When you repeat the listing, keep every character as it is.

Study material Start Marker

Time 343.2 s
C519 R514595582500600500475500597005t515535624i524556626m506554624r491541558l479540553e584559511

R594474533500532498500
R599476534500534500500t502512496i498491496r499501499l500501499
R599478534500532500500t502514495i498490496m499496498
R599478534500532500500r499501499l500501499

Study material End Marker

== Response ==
Time 343.2 s
C519 R514595582500600500475500597005t515535624i524556626m506554624r491541558l479540553e584559511

R594474533500532498500
R599476534500534500500t502512496i498491496r499501499l500501499
R599478534500532500500t502514495i498490496m499496498
R599478534500532500500r499501499l500501499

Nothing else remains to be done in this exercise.